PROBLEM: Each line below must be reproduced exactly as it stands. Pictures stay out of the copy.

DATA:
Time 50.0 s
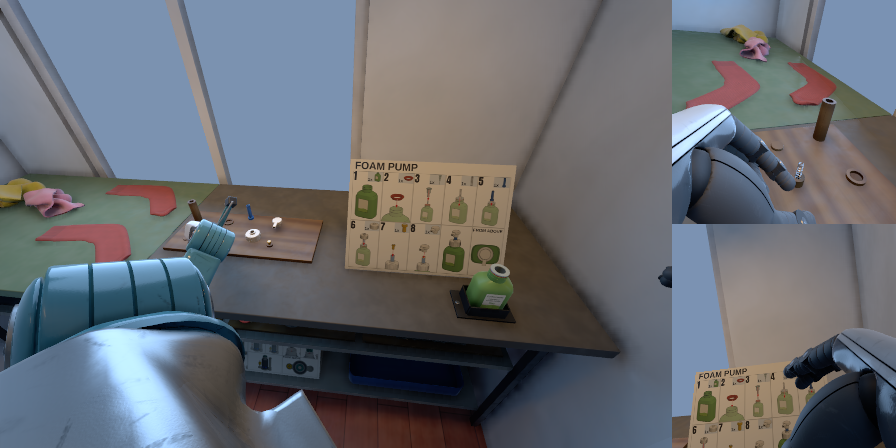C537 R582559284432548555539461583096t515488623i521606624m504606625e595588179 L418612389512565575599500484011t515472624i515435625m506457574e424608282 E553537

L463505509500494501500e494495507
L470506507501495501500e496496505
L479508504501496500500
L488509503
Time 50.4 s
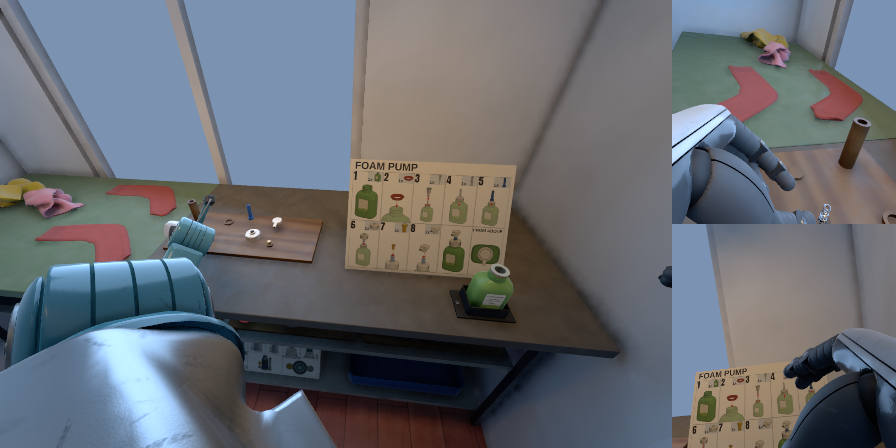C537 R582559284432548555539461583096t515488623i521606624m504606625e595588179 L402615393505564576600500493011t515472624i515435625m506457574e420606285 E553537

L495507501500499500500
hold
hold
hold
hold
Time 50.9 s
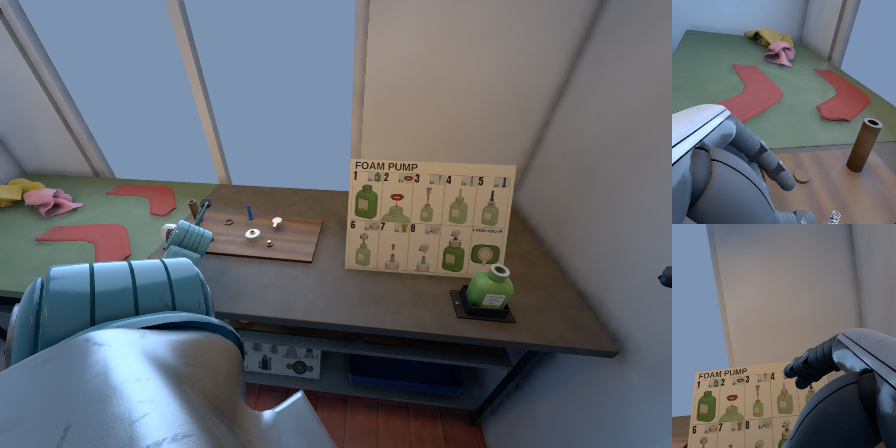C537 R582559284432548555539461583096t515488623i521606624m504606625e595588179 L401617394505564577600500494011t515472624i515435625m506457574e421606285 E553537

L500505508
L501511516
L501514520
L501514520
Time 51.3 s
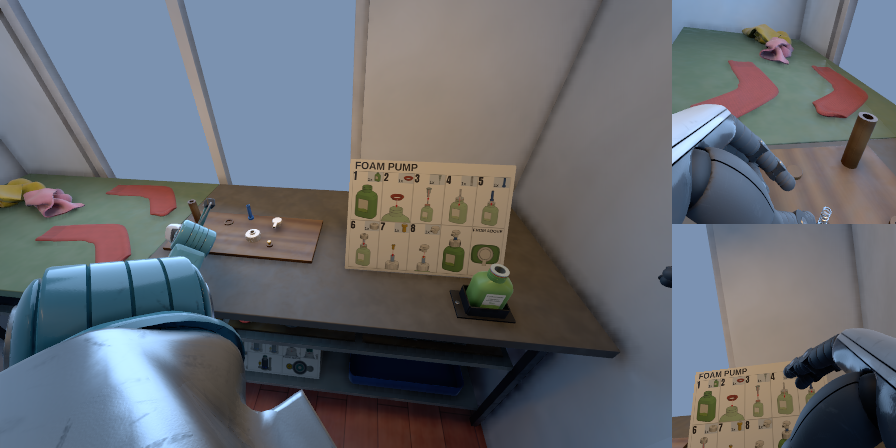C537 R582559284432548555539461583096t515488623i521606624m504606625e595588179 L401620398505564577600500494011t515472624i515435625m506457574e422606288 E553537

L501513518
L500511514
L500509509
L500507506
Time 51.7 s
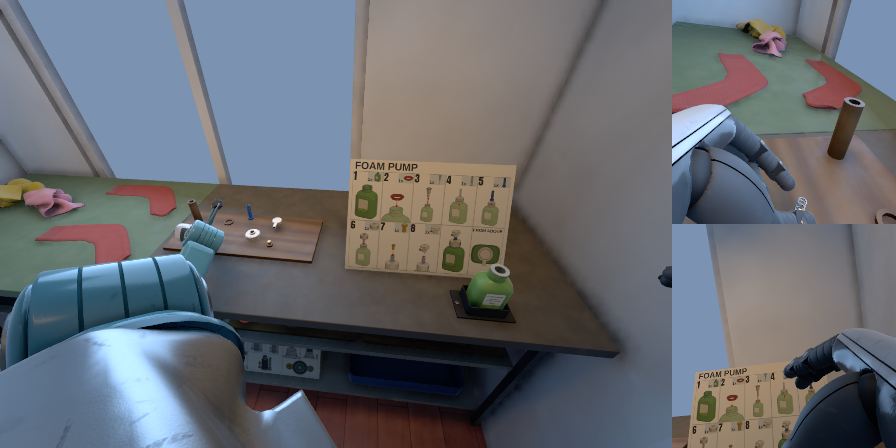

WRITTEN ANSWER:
Time 50.0 s
C537 R582559284432548555539461583096t515488623i521606624m504606625e595588179 L418612389512565575599500484011t515472624i515435625m506457574e424608282 E553537

L463505509500494501500e494495507
L470506507501495501500e496496505
L479508504501496500500
L488509503
Time 50.4 s
C537 R582559284432548555539461583096t515488623i521606624m504606625e595588179 L402615393505564576600500493011t515472624i515435625m506457574e420606285 E553537

L495507501500499500500
hold
hold
hold
hold
Time 50.9 s
C537 R582559284432548555539461583096t515488623i521606624m504606625e595588179 L401617394505564577600500494011t515472624i515435625m506457574e421606285 E553537

L500505508
L501511516
L501514520
L501514520
Time 51.3 s
C537 R582559284432548555539461583096t515488623i521606624m504606625e595588179 L401620398505564577600500494011t515472624i515435625m506457574e422606288 E553537

L501513518
L500511514
L500509509
L500507506
Time 51.7 s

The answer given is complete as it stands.